1. Hints - Players love being able to access hints, and when they're not available, frustration sets in. Not only do games need to have hints, but as we've learned, they need to have really good ones! Ideally, players don't use them, but this is a great fallback option. Tiered hints are really appreciated so players don't get the answer all at once. This is one thing we love about Society of Curiosities' games... lots of slowly progressing hints!
2. Layers - Players love combining different layers of information to feel smart; ourselves included! This is where the puzzling comes in. If you step back and think of it, it's kind of mean that the puzzle designer wouldn't just give it to you straight, but that's kind of the point! Can you "connect the dots" so to speak. And a good puzzle design will connect the dots in just the right way, leaving you feeling accomplished. We really like Hinks Gazette by Bluefish Games for this reason.
3. Use of the design - A great escape game makes use of its environment. The design of each item is both beautiful and functional! A great design will incorporate puzzle elements into throughout. I can remember one escape room I did that stumped me, they had a design in the stonework (it was Mayan themed) along the top of the room. It was subtle and high up so you didn't think to look there, but it was revealing a message as well as contributing to the theme. For this reason, we like Curious Correspondence Club.

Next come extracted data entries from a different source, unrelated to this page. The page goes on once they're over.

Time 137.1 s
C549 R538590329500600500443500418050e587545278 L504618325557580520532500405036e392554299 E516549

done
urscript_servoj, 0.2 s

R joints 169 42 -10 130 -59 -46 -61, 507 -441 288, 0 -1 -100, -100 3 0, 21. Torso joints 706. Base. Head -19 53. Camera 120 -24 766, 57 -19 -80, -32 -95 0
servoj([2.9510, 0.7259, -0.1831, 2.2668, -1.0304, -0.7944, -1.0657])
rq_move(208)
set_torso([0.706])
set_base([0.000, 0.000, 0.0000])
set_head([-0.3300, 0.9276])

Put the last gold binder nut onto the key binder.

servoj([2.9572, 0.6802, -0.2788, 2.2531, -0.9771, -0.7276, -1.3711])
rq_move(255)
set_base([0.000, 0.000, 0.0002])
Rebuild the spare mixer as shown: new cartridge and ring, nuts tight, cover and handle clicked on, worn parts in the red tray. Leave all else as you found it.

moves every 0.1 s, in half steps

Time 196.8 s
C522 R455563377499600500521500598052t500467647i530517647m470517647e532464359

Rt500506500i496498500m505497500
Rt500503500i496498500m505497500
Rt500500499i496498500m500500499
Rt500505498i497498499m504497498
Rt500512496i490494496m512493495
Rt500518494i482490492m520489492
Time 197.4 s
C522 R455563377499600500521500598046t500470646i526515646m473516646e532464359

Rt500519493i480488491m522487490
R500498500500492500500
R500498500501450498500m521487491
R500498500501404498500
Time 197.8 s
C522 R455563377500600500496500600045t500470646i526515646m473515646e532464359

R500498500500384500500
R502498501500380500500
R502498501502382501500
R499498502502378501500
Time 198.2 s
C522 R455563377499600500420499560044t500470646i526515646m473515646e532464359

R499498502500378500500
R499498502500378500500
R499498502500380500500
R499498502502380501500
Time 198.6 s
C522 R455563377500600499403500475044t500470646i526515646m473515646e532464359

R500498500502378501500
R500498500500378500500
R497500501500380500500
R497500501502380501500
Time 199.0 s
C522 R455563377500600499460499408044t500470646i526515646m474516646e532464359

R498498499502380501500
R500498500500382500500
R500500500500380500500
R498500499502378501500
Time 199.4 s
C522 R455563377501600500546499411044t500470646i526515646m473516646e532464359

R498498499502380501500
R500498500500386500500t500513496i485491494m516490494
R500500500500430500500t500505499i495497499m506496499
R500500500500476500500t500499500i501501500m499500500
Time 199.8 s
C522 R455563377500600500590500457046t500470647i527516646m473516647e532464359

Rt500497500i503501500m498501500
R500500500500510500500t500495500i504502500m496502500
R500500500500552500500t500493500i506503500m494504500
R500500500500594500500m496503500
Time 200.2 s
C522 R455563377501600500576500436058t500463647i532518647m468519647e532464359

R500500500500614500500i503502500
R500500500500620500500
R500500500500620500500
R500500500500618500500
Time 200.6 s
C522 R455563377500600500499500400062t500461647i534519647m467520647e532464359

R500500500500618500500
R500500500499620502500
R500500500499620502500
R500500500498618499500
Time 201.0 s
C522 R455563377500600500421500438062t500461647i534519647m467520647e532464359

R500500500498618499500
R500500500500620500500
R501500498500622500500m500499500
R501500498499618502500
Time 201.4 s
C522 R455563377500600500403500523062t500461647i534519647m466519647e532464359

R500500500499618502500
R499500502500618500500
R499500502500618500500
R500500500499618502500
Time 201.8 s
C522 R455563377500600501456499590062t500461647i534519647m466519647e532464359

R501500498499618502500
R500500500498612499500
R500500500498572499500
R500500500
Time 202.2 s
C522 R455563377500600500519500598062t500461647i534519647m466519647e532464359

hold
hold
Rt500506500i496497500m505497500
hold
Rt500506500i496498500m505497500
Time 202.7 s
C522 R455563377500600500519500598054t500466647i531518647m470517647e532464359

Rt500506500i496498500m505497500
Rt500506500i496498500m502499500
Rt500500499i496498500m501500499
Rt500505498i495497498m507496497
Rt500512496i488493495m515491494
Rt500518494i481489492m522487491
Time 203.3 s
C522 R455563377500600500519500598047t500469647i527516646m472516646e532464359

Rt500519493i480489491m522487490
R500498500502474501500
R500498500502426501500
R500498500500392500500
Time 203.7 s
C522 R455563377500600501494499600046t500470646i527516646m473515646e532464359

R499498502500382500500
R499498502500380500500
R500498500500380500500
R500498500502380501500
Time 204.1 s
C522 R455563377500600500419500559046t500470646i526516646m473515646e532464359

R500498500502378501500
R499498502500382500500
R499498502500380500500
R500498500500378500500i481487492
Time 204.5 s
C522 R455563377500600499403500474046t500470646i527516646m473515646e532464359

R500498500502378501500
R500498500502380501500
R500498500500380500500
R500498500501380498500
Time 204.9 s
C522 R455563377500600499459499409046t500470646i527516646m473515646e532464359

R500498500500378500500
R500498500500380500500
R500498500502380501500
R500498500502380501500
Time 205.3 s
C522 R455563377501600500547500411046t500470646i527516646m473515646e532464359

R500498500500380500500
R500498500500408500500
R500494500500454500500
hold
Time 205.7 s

4. Use of the body - it's one thing to crack a code in 2-D, but it's quite another to get your hands involved: cutting, folding, taping, etc. We love escape rooms for this reason because they are whole-body experience. It makes me think of DaVinci who talked about "corporalita" or the process of learning when the whole body is engaged. We believe there's a lot of good that comes from working with your hands and moving your body! But don't take our word for it... play an episode of Escape Mail (especially Episode 3!) and find out for yourself.